We were quickly given our assignment for the day: manage all four of their stages for the duration of the day.  That meant making sure that none of the performers were double-booked, that they all were present and prepared ten minutes before they went on, and that they were all kept in high medieval spirits.

Easy enough.

That was before all the inevitable plot twists occurred, however.  We soon found ourselves faced with underage performers who weren’t sure they could/should perform in the tavern, Magicians who… didn’t appear… belly dancers in need of electricity, and disgruntled gypsies in need of pacification (and may I just say, you have not properly understood the word disgruntled until you are face to face with it in all of it’s dramatic, jingling, flashing, colorful gypsy brilliance.)

And that was all before noon, the first day.

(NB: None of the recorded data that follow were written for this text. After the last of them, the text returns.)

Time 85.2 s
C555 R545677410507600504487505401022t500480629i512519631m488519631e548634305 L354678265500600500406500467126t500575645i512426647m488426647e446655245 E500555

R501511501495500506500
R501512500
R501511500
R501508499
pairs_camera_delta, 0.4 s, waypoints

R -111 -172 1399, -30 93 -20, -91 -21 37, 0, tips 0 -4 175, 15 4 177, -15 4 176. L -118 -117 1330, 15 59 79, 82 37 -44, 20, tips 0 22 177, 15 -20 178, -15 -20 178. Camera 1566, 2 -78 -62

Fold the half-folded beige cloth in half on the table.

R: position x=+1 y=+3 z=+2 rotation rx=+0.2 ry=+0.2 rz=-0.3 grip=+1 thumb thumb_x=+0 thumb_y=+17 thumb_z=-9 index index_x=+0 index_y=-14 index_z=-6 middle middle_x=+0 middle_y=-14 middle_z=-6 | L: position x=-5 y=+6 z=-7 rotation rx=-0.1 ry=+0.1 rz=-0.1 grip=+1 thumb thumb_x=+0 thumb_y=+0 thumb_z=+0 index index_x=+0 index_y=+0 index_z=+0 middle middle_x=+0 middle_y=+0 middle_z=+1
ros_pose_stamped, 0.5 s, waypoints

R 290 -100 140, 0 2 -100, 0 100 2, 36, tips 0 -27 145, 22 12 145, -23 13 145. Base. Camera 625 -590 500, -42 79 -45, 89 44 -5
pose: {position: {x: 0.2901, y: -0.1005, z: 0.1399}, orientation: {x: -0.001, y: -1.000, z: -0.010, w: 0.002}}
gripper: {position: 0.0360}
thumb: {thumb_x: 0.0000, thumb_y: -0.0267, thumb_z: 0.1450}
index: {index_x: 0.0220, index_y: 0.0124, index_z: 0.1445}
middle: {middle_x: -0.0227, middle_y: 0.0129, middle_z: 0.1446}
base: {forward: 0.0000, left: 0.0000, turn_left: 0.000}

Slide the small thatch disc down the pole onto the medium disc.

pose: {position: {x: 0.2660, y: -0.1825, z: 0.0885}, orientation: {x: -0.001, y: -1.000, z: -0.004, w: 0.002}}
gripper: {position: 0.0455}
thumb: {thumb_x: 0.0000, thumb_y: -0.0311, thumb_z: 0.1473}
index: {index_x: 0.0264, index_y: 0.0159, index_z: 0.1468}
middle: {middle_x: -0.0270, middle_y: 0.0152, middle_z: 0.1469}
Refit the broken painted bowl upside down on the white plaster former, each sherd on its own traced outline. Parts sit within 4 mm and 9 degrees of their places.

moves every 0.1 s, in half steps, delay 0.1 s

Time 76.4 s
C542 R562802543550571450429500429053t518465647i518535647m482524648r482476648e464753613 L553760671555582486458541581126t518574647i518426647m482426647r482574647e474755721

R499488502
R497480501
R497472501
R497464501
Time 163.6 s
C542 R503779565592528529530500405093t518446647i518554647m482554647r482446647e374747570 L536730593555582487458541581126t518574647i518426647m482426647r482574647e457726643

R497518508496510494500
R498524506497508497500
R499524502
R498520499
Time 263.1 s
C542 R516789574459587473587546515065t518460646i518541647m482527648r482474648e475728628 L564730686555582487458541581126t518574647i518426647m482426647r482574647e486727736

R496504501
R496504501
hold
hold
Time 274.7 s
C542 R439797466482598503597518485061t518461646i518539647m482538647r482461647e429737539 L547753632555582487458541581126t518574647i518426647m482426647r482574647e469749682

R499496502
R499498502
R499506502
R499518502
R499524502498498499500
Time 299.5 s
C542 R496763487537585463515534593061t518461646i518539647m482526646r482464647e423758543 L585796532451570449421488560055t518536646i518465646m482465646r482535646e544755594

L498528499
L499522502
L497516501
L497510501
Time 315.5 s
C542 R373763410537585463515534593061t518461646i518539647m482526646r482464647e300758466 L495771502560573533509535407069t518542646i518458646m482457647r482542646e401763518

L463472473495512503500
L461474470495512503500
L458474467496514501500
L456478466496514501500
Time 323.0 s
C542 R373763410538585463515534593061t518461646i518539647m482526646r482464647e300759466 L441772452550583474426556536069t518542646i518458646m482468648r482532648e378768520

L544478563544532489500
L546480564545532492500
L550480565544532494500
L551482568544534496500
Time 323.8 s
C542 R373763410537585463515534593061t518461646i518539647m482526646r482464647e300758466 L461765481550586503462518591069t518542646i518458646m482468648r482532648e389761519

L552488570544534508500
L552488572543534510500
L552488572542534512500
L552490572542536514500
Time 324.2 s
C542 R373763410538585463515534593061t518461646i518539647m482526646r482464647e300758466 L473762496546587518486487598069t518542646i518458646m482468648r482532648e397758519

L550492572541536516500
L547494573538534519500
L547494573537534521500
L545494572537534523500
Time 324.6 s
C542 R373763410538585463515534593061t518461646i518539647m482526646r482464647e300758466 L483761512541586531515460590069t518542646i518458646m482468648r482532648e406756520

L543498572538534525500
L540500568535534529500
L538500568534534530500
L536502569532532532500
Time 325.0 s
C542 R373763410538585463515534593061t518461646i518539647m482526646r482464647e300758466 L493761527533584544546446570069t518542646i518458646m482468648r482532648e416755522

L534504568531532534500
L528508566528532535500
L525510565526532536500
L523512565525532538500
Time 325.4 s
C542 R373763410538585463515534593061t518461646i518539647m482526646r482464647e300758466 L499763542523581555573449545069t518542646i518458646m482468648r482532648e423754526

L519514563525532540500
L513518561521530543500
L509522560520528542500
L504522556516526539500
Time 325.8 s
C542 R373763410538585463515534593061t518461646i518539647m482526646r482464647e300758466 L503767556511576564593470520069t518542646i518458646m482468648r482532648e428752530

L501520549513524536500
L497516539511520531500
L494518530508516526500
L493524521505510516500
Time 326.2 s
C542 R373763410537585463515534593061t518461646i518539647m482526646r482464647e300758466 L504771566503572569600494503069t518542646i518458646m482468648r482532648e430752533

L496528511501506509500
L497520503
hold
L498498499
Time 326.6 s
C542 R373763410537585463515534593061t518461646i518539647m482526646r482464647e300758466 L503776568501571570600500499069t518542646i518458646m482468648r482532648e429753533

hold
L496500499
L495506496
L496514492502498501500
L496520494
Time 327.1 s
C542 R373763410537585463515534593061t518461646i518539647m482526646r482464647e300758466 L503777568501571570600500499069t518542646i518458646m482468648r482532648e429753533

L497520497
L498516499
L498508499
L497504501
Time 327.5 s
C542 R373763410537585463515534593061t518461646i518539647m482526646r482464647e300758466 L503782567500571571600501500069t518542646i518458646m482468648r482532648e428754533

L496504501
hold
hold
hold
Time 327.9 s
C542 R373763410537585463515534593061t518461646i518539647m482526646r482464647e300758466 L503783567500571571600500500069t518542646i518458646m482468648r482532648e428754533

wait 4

We spent the two days of the Faire learning alongside our performers about stage management.  We ran up the steep hill to the tavern and back down countless times (and not for the ale), swapped performers and adjusted schedules and held a hundred hasty conferences.  We grew sun burnt and footsore, gobbled delicious scones and assisted bee-stung children, and spent hours laughing at the marvelous wit of comedy troupes, being astounded by fire-dancers, and relaxing to the beauty of medieval choral singing.  We saw live mounted knights joust in full armor unhorse one another, were treated to marvelous Celtic music, and enjoyed truly excellent ad-lib acting all throughout the Faire.

All this, while making new friends, exploring the Faire during our breaks, reveling in the lively atmosphere, and being treated with appreciation and respect by the people we’d come to work with.

The feeling of enjoyment and camaraderie which we experienced throughout the weekend among the cast and crew culminated with an end of Faire gathering up in the Tavern on the hill, with wild Celtic music, dancing, drinking, and laughter!  The Directors thanked their cast and crew and entertainers profusely, and there was time for anyone who wished to share their best memories of the weekend—which finally had to be cut off after a half hour because, well, we just all had SO MANY good memories!

For myself, it was the most positive, truly inspiring Faire experience I’ve yet had.  Our group was treated with such hospitality and generosity that it’s hard to overstate it.  The Faire is relatively small and new, but it has wonderful atmosphere, excellent variety of entertainment and merchants/vendors, and the crew really seemed to pull together and have fun, and that is what makes a Renn Faire wonderful for the patrons!

Most of all, our little group of six had an opportunity to work together, and to walk away from it feeling we had learned, we’d grown, we’d done our job well, and we knew each other and liked each other even more!

We were invited to come back and do it again this coming Fall, and I wouldn’t miss it for the world!